How Far is Too Far?
Editor’s note: This article does not reflect the views of Cleveland Sports Talk as a whole, but this writer’s specific opinion. Everyone is entitled to own opinion on such a sensitive topic. Thank you for understanding and enjoy this great read:
We just started OTA’s and already the landscape around the NFL is heating up. Not because of any organized team activities, but because of the new policy that NFL Commissioner, Roger Goodell, and company handed down on Wednesday, May 23. They are taking away the player’s right to protest racial injustice by kneeling during the national anthem.
This begs the question, “Has the NFL gone too far with this new ruling?”
The policy states that all players must “stand and show respect for the flag” during the national anthem before games — or else stay off the field until the song ends. Goodell generously offered the provision that players, “may stay in the locker room or in a similar location off the field until after the Anthem has been performed.” Wow, what a prince. I mean how could any peaceful protesters possibly feel that their rights have been trampled when given the option to fall in line or protest behind closed doors? The commissioner also added that he believes the protests, which began in 2016 have created, “awareness and action around issues of social justice that must be addressed.” Well, it is pretty easy to close a case on social injustice when you have not experienced the prejudice which is being addressed.
I will give Mr. Goodell props for acknowledging the erroneous catalyst behind the heat that players received for their protests when he remarked that, “It was unfortunate that on-field protests created a false perception among many that thousands of NFL players were unpatriotic. This is not and was never the case.”
Can we please take a minute and allow that to sink in a bit? I have said it hundreds of times, and I will say it again, the players who kneel are not protesting America, our flag, or our military. They are not attempting to attack the patriotism of others, and they are not working a divisive hidden agenda. They are just sick and tired of the obvious racial injustice that permeates the American justice system. They do not believe that every traffic stop should be a life or death situation for those who happen to be black. They no longer accept the thin veneer of civility and equality which poorly glosses over a deeply rooted culture of racism in America.
By issuing the warning of fines for kneeling, the NFL is flipping on their past support of players and their right to peaceful protest. This has not gone unnoticed by the NFL Players Association who issued the following statement,
“The NFL chose to not consult the union in the development of this new policy. NFL players have shown their patriotism through their social activism, their community service, in support of our military and law enforcement and yes, through their protests to raise awareness about the issues they care about.”
Furthermore, the player’s union asserts that the new rule goes against the collective bargaining agreement and that the NFL did not consult the players association before handing down this rule. I get the feeling that the player’s representatives will have more to say on this matter before the dust settles.

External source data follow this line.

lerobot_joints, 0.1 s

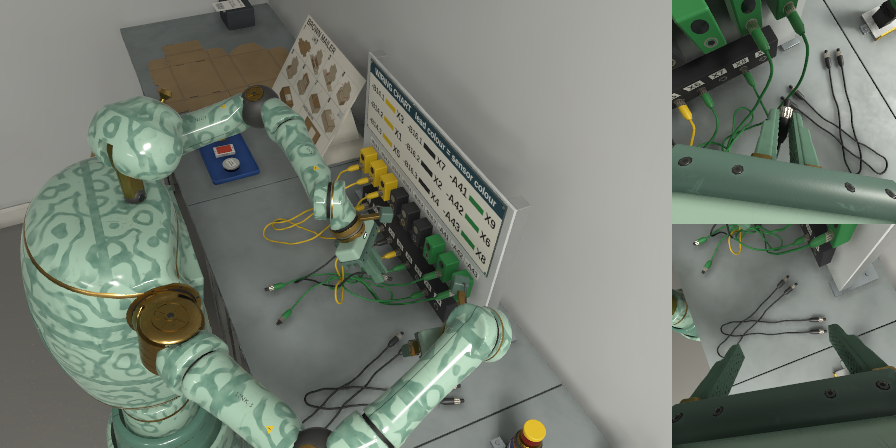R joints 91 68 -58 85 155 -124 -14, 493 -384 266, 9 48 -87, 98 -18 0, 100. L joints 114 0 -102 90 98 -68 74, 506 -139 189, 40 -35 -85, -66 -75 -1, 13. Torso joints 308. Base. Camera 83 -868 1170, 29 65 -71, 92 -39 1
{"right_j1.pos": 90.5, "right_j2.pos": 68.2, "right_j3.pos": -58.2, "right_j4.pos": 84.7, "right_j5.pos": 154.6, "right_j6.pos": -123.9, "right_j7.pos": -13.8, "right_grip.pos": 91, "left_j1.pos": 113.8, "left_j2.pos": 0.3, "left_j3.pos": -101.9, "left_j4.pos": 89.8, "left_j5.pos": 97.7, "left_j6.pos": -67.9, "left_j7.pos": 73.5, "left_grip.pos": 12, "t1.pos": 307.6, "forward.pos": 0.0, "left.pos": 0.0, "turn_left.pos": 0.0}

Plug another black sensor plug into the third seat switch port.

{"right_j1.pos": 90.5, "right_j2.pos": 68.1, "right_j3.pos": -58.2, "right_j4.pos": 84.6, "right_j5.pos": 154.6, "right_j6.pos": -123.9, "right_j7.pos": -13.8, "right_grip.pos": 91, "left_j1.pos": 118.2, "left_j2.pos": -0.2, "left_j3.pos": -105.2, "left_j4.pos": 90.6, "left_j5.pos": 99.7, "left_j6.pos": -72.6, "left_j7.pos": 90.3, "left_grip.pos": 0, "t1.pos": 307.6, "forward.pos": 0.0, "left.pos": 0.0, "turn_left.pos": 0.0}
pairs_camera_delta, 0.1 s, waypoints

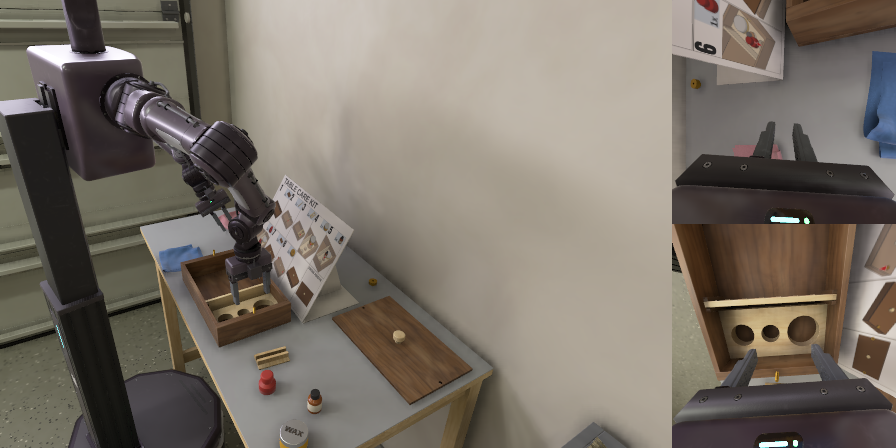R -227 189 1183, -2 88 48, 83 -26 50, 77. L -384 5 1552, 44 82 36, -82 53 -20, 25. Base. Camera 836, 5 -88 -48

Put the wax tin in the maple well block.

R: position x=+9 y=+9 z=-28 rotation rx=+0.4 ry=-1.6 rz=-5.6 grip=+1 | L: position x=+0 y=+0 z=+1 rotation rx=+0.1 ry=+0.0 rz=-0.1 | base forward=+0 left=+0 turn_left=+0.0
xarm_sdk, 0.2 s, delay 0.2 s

I know many fans who believe players should suck it up, stand for the anthem, and just play football. I believe these are the same fans who heartily agreed that LeBron James should shut up and dribble. The cause of the protest has been tremendously twisted as a part of a political agenda. I’m not naming any names here, but I am referring to a particular Twitter aficionado, with unbelievably poor spelling and grammar, who famously called the players who protest, “sons of bitches.” With loud and incessant duplicity about the point of the player’s protests, the aforementioned person and the hordes just like him have distorted the point of protests which were meant to wake an uninterested public and alert them to the fact that real people face life and death circumstances because of hateful racial division.
I do not believe that I am the only sports fan who has, by sheer necessity, deeply turned to sports as a way to momentarily forget about the present social and political upheaval in our nation. I feel that in trying to turn away, I made a poor decision. We have things happening in America that are bigger than sports, and the protests and the backlash make that point. I also believe that no matter how we feel about taking a knee, we should be grateful to the players whose actions helped to expose another vile layer of our society.